Translation: Hamas wants all the benefits of a ceasefire while keeping the arsenal that started the war.
The cost is real. The rejection blocks Phase 2 — reconstruction, prisoner releases, a path to stability for Gazans who have nothing to do with Hamas's calculus.
💡 Bottom line: Every peace plan Hamas kills is a choice — and it's ordinary Gazans, not the armed wing, who pay for it.
🗽THE EMPIRE FILES
Political Drama From DC To NYC

🇺🇸 🎂 The U.S. Just Dropped A Homepage For Its Birthday
The official 250th anniversary platform (250.gov) is live, backed by President Donald Trump’s “Salute to America 250” push.
It’s the central hub for Freedom 250 — featuring an AI chatbot, event listings, toolkits, and a countdown to July 4, 2026.
The celebration is already massive — Grand Prix on the National Mall, historic site restorations, nationwide parades, rodeos, and civic education programs.
⚡ The 250th is 81 days away and the party is already planned — now it has an address.
📹 TMZ Just Entered the D.C. Chat
Celebrity gossip giant TMZ has launched a Washington bureau TMZ DC, planting reporters on Capitol Hill to cover politics with its signature chaos.
The pitch: Cover Congress the same way TMZ covers celebrities — unfiltered, relentless, and deeply unconcerned with access.
Founder Harvey Levin says the goal is accountability — TMZ-style.
Day one? Chasing down Senators Lindsey Graham and Ted Cruz.

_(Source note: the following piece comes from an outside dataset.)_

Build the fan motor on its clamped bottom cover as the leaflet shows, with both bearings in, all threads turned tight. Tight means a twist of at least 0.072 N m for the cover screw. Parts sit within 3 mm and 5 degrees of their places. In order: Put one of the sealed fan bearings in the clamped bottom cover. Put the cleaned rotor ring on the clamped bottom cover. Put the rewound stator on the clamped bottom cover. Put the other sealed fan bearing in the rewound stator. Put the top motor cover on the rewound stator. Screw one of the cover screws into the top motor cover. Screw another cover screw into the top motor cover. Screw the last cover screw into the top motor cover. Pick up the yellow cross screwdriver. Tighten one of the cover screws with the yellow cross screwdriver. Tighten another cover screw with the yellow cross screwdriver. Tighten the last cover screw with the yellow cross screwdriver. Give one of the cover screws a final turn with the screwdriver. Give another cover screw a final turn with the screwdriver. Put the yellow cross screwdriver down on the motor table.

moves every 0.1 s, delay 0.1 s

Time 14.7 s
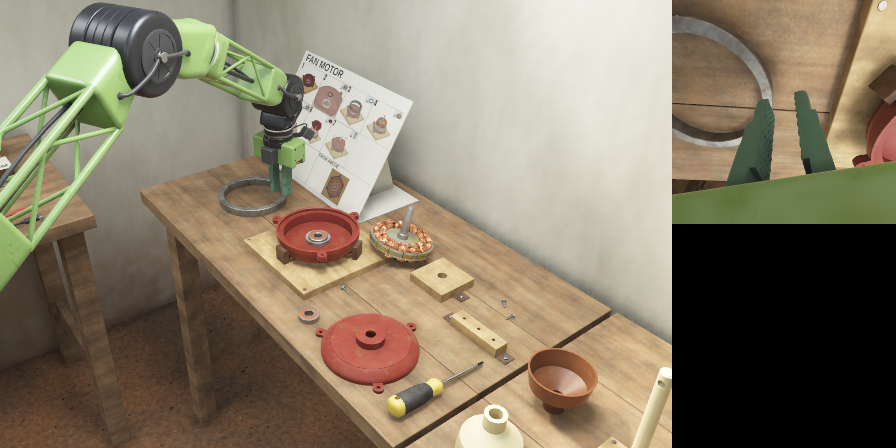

⚡The question: Will TMZ DC cover both sides equally? With midterms looming, who gets chased (and who doesn’t) will say everything.
🤖 CODES & POWER
Tech Wars, Crypto Chaos, and AI’s Black Mirror Moments
🔋 Rivian Turns Old Batteries Into Power Plays
Rivian is repurposing 100+ retired EV battery packs to power its own Illinois factory.
Partnered with Redwood Materials (founded by Tesla co-founder JB Straubel)
First of its kind for any U.S. automaker — and designed to scale fast.
The result: 10 MWh of on-site energy storage, lower electricity bills, and less waste.
💡 Rivian just turned its trash into its power supply.
💰 Kraken Reboots Its IPO Play
Kraken confirmed it has confidentially filed for a U.S. IPO, per co-CEO Arjun Sethi. The move revives a November 2025 filing that was paused earlier this year amid rough market conditions.
Once valued at $20B, Kraken’s latest round pegs it closer to $13.3B.
The timing is deliberate. A friendlier crypto regulatory climate is giving exchanges the confidence to go public.
💡 Crypto is suiting up for the NYSE — bear market hangover and all.
📺 FUN FACTS & TRIVIA
Did You Know?
Marie Curie's notebooks are still radioactive over 100 years later! Stored in lead-lined boxes in Paris, researchers must sign a waiver to view them. Contaminated with radium, they'll remain dangerously radioactive for about 1,500 more years.